Among the species studied, none of the P. aeruginosa or Shigella species in our dataset were predicted to be auxotrophic, despite extensive reports for amino acid auxotrophy across P. aeruginosa strains isolated from cystic fibrosis patients and a predominant niacin auxotrophy in Shigella strains (3, 14). Instead, we found that CEGs were highly conserved. Niche adaptation through small-scale loss-of-function mutations has been observed in strains including P. aeruginosa and Shigella (52–54). This result emphasizes that, in order to study auxotrophy development in host-adapted strains, future efforts should expand our workflow for the prediction of bacterial nutrient requirements (which is currently limited to the identification of genetic lesions at the gene level) to account for smaller-scale deleterious mutations.
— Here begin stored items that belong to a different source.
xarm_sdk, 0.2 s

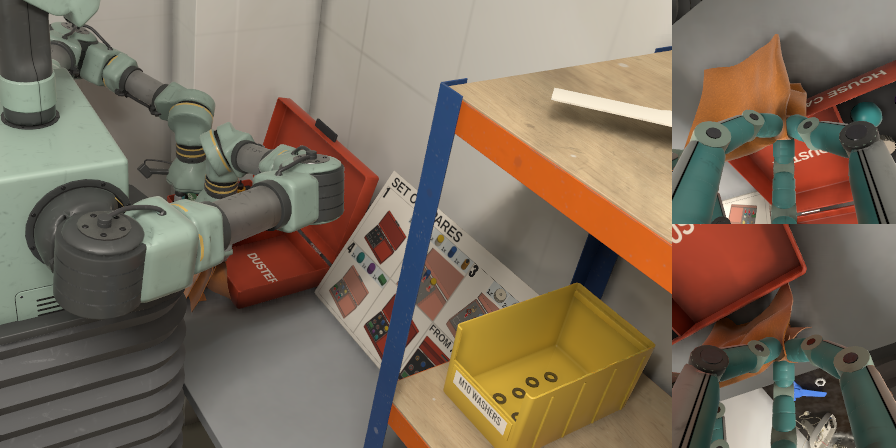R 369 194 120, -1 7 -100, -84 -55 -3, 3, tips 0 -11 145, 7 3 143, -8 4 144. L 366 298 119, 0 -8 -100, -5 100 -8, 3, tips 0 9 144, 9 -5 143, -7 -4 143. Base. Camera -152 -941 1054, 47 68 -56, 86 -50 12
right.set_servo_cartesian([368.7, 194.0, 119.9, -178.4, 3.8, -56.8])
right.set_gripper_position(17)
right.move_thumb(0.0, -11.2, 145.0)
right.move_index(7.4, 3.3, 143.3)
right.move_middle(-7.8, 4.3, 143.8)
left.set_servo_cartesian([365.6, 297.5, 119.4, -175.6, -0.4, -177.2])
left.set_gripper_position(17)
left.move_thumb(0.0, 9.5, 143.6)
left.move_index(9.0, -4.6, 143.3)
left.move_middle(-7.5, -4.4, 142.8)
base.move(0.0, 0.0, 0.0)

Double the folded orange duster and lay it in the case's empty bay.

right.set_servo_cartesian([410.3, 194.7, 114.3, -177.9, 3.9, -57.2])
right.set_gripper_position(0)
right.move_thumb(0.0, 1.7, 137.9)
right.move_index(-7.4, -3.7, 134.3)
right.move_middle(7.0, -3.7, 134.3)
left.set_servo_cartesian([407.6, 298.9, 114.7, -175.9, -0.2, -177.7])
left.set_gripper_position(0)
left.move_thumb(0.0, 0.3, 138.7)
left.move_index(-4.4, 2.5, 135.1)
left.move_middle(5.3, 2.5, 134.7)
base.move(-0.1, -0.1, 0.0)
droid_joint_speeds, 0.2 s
Here, we do not attempt to predict pseudogenization events, as this would constitute an effort of its own. However, for proof of concept, we demonstrate one such analysis for the well-known case of niacin auxotrophy in Shigella, extending it to all strains in our dataset.
Causal loss of function mutations in nadB (including A28V, D218N, and G74E) and in nadA (including W299X, P219L, C128Y, C113A, C200A, C297A, and A111V) result in a niacin requirement in natural strains of E. coli, Shigella, and S. enterica (14, 43, 55). We searched our dataset for these mutations and found a total of 71 strains carrying at least one of the validated SNPs and/or an indel or deletion of more than 10 amino acids (which are likely to result in protein structural variations and which we assume to be deleterious) (56, 57). The affected species were Shigella flexneri, S. enterica, Shigella sonnei, E. coli, Shigella dysenteriae, Shigella boydii, Yersinia enterocolitica, Y. pestis, and Yersinia rohdei, and the SNPs found included A111V, C128Y, and P219L (nadA) and A28V and D218N (nadB). (Fig. 5A). Interestingly, subsets of deleterious mutations were restricted to different species. For example, C128Y and A111V mutations were restricted to S. flexneri strains, D218N and P219L were restricted to S. dysenteriae strains, and A28V was restricted to E. coli strains (Dataset S5). While the A111V mutation was initially described in S. enterica serovar Dublin, we only identify it here in strains of S. flexneri (55). Additionally, we observe 16 S. enterica serovar Enteritidis strains to carry large deletions in either nadA or nadB (or both in the case of 5 strains). These results demonstrate that convergent evolution may have led to loss of the nicotinate biosynthesis capability across species. That the deleterious mutations were maintained across descendants indicates that a niacin requirement confers a selective advantage, an observation which is also supported in Amino Acid and Vitamin Auxotrophies Confer a Fitness Advantage In Vivo.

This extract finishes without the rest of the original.